- Born: 1983 or 1984 (age 41–42) Vancouver, British Columbia, Canada
- Occupation: Ballet dancer
- Years active: 2001-present
- Children: 2
- Career
- Current group: San Francisco Ballet
- Dances: Ballet

= Frances Chung (dancer) =

Canadian ballet dancer

Frances Chung is a Canadian ballet dancer. She is currently a principal dancer at the San Francisco Ballet.

==Early life==
Chung was born in Vancouver and is of Chinese descent. Her father worked for an electronic company, her mother was a cook, and her sister works in finance. She started ballet and playing the piano when she was five, at a community centre near her home. She attended Magee Secondary School and trained at Goh Ballet Academy. Though most of Chung's teachers are Chinese, she was trained in multiple dance styles, such as French, Russian and English. She also did contemporary, jazz, and Asian dance. However, she did not have any American training. When she was 16, she attended a summer intensives at Boston Ballet, she was then asked to join the studio company, but her mother insisted she graduate high school.

==Career==
In 2001, after she finished high school, Chung joined the San Francisco Ballet, at the age of 17. Chung stated that part of the reason she joined the company was because she wanted to stay on the west coast. She was named soloist in 2005 and principal dancer in 2009. Chung has danced roles such as Odette/Odile in Swan Lake, Princess Aurora in The Sleeping Beauty and the title role in Cinderella. She has participated in San Francisco Ballet's co-production with other companies, such as a stepsister in Cinderella with Dutch National Ballet and Elizabeth Lavenza in Frankenstein with The Royal Ballet. She has also originated roles such as in Stanton Welch's Bespoke and Dwight Rhoden's LET'S BEGIN AT THE END.

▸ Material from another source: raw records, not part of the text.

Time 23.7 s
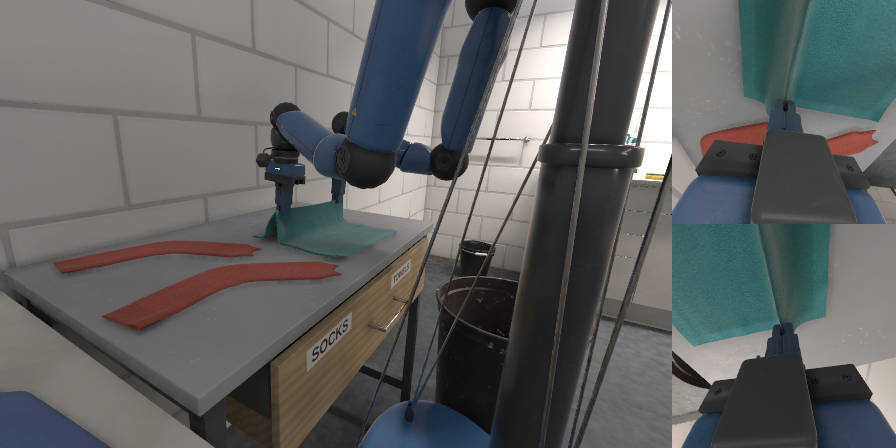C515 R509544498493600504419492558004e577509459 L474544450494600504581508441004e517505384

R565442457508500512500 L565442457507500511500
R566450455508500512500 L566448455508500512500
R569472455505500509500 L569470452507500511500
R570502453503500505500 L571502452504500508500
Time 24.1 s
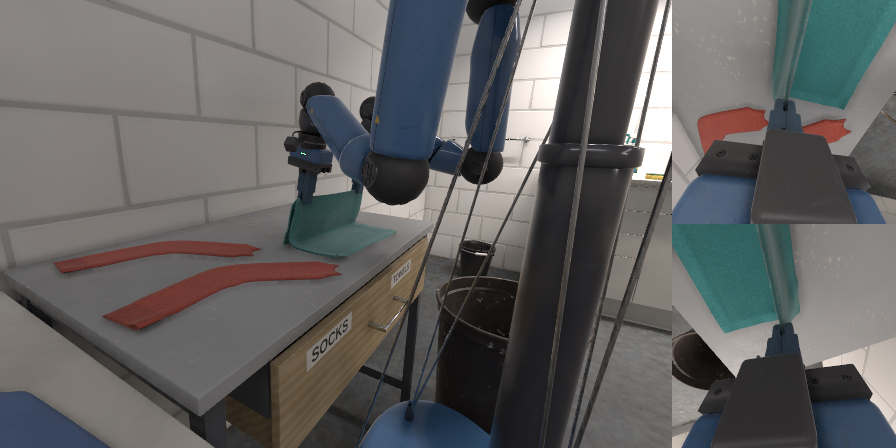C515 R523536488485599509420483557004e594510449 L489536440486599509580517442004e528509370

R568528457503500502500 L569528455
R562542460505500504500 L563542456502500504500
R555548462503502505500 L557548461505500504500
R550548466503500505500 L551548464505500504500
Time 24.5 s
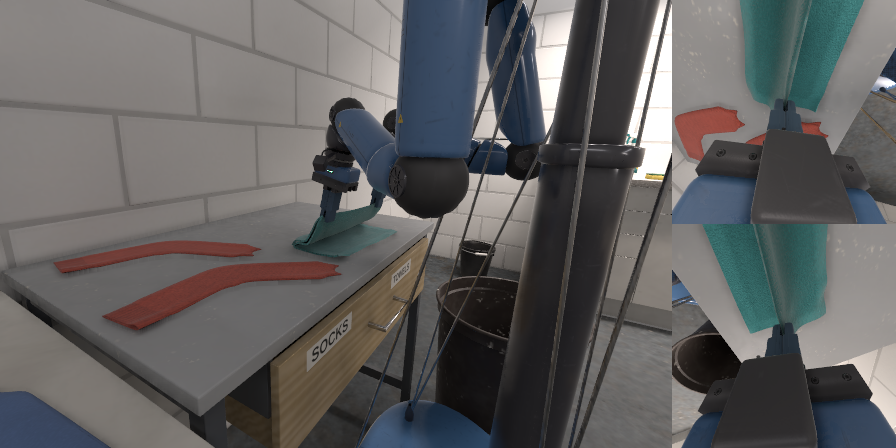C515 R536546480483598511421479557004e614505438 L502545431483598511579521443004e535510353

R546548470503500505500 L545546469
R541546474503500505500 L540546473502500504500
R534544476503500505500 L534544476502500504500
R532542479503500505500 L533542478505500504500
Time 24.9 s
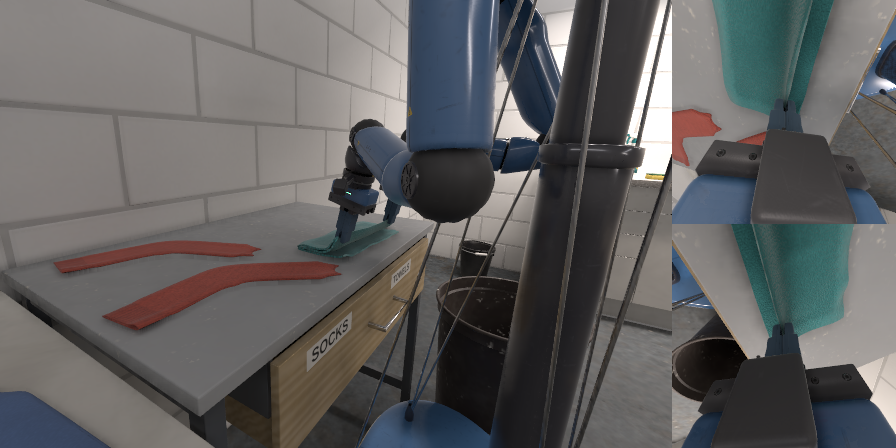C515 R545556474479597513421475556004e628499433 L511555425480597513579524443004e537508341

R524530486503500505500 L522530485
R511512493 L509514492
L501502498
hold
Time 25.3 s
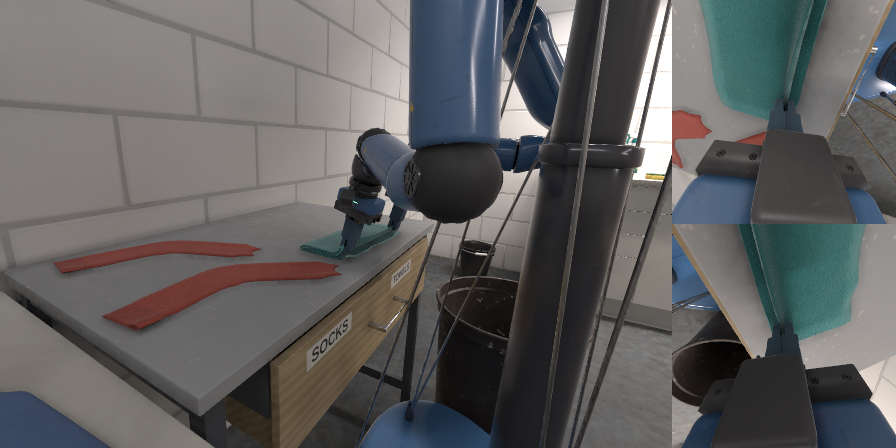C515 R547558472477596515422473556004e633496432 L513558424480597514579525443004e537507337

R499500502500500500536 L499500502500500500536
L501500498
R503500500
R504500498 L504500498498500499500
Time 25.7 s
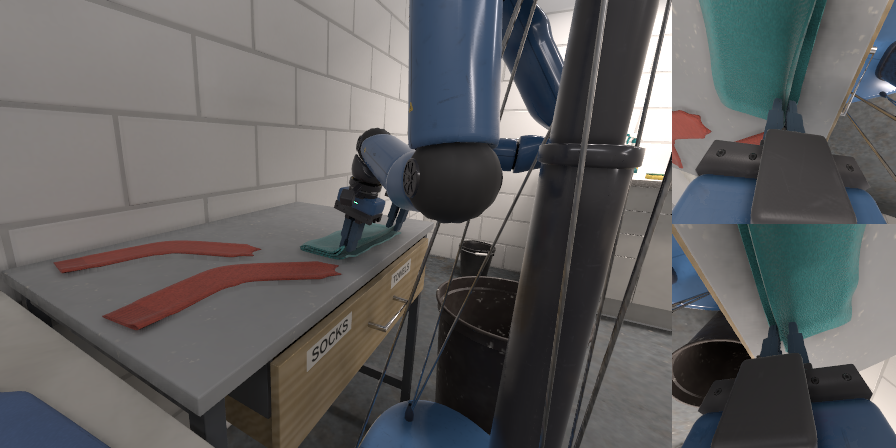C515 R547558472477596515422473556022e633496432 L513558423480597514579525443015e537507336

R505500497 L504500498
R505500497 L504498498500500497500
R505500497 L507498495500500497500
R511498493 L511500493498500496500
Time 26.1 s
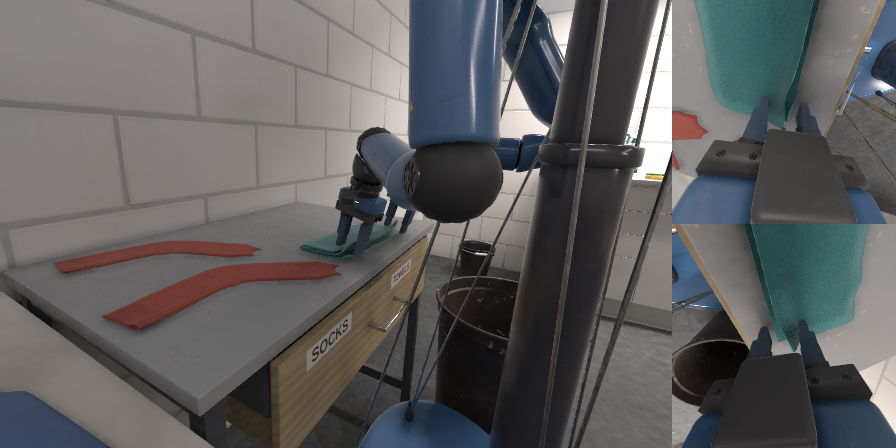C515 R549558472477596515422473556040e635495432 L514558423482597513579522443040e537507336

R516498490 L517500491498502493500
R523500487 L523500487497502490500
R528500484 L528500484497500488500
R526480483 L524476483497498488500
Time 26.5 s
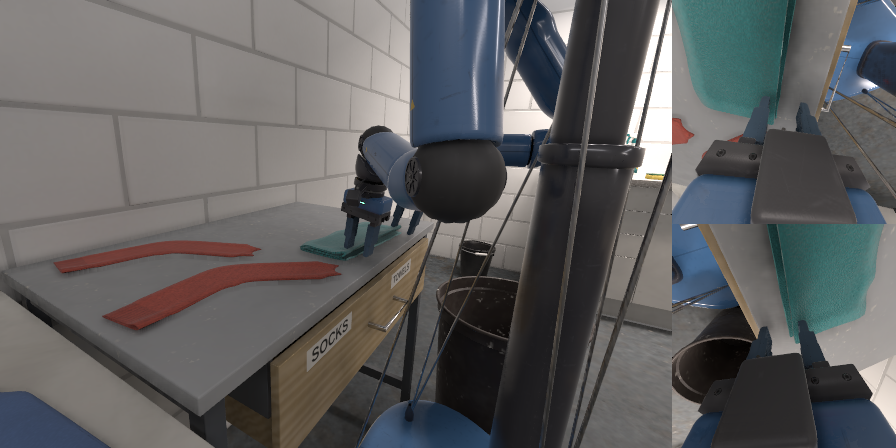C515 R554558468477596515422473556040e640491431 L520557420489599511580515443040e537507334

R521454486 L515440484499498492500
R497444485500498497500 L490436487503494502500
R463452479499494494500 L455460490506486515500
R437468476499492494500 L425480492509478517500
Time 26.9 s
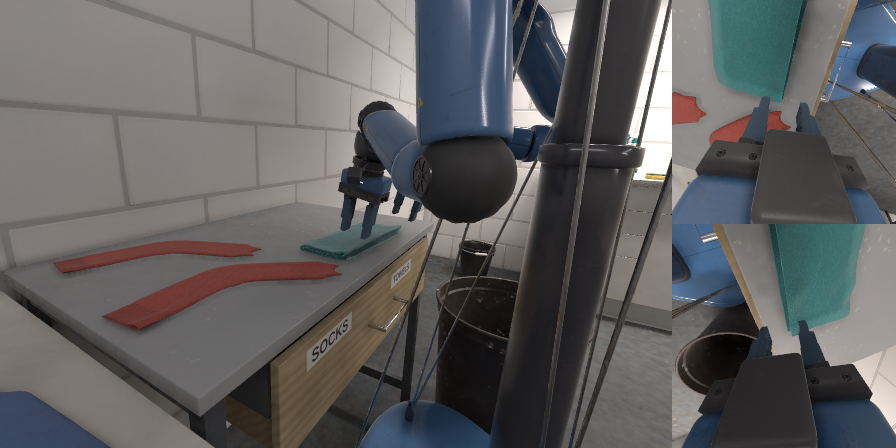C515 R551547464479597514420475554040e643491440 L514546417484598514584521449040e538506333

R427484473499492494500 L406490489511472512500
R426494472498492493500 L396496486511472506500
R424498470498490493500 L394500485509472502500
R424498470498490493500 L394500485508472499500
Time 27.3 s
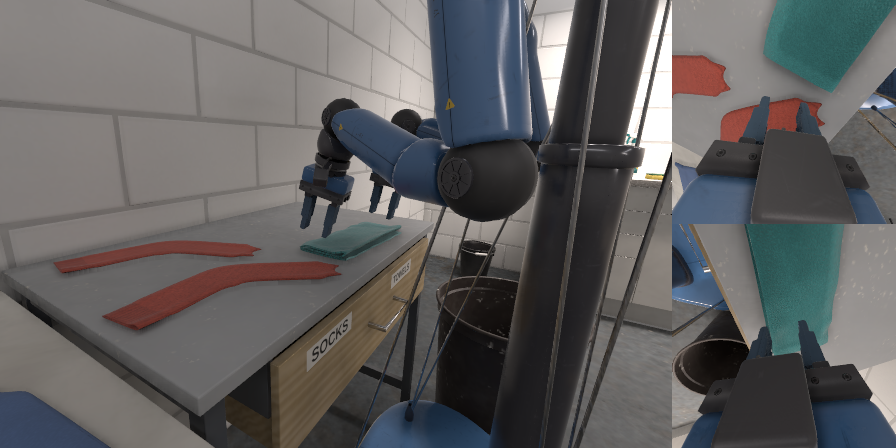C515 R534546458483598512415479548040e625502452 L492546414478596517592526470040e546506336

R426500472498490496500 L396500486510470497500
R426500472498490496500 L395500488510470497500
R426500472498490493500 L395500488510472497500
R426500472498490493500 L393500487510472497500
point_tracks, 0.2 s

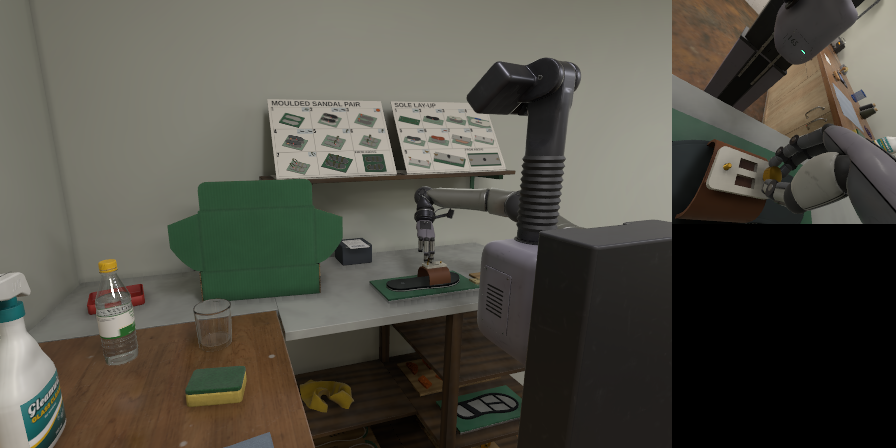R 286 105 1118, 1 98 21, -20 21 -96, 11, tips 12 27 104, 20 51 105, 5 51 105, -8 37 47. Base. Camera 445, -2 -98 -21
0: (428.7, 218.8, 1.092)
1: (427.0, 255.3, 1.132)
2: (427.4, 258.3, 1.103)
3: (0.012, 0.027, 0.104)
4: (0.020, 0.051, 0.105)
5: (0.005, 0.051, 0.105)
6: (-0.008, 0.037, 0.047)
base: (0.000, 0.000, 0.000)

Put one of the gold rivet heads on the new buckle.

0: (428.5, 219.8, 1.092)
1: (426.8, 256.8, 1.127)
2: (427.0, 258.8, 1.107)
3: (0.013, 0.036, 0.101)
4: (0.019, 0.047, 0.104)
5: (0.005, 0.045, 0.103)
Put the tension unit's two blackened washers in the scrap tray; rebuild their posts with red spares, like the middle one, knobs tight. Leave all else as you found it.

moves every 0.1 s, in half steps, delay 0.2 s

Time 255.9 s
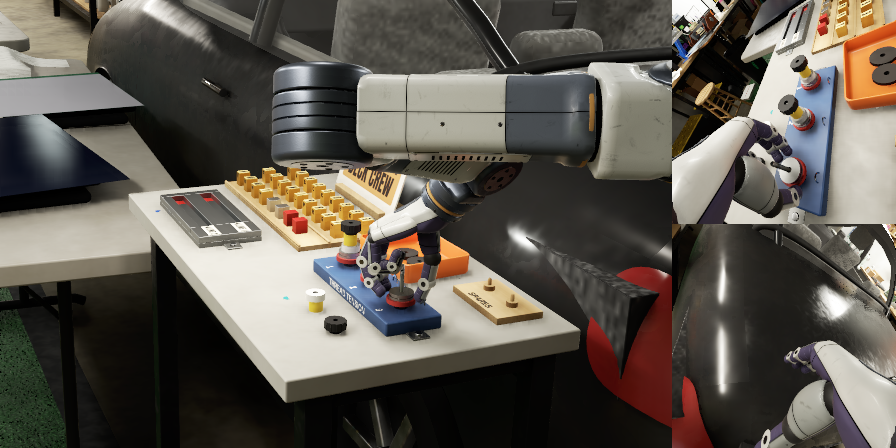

Outside of San Francisco Ballet, Chung has danced in galas in Canada, United States, Mexico, Germany, Australia, France and Italy. In 2018, she danced in Welch's Swan Lake, with Houston Ballet.

==Selected repertoire==
Chung's repertoire with the San Francisco Ballet includes:

- Agon (pas de trois)
- Anima Animus
- Ballo della Regina
- La Bayadère, Act II (Nikiya and 3rd Solo Shade in “The Kingdom of the Shades”)
- Le Carnaval des Animaux (Turtle)
- Chroma
- Cinderella (Cinderella and Stepsister Clementine)
- Coppélia (Swanilda)
- Dances at a Gathering (Yellow)
- Don Quixote (Kitri, Kitri's Friends, and Queen of the Driads)
- Drink to Me Only With Thine Eyes
- Frankenstein (Elizabeth Lavenza)
- Giselle (Giselle, Myrtha, Peasant pas de cinq, and Solo Wili)
- Emeralds & Rubies from Jewels
- The Nutcracker (Queen of the Snow, Snowflakes, Sugar Plum Fairy, Spanish, Flowers, and Grand Pas de Deux Ballerina)
- Paquita (demi-soloist and pas de trois)
- Raymonda Act III (Raymonda)
- Romeo & Juliet (Acrobats)
- Rush
- Serenade (Russian Girl and Angel)
- Piano Concerto #1 in Shostakovich Trilogy
- Sandpaper Ballet
- The Sleeping Beauty (Aurora, pas de six, and Enchanted Princess/Bluebird pas de deux)
- Swan Lake (Odette/Odile, Neapolitan, Act I pas de trois, Russian Princess, and Czardas)
- Sylvia
- Symphony in C
- Symphonic Variations
- Tchaikovsky Pas de Deux
- Theme and Variations
- Within the Golden Hour

===Originated roles===
- Bespoke
- Borealis
- Borderlands
- Fearful Symmetries
- Hummingbird
- In the Countenance of Kings (Electress)
- LET’S BEGIN AT THE END
- Naked
- Pas/Parts 2016
- The Ruins Proclaim the Building Was Beautiful
- Thread
- Underskin

==Awards==
- Isadora Duncan Award for Outstanding Achievement in Performance (Individual) for San Francisco Ballet's 2013 Repertory Season.
- Finalist at the Helsinki International Competition, 2001.
- Awarded silver medal (no gold medal awarded) at the Adeline Genée Awards, London, 2000.
- Finalist and prizewinner at the Prix de Lausanne, 2000.
- 3rd place with partner Nozomi Haga at the Japan National Pas de Deux Competition, 1999.

==Personal life==
Chung is married. The couple welcomed a son, Forest Tan, in 2019. They welcomed they second child, a daughter, Faye Ella, in 2023.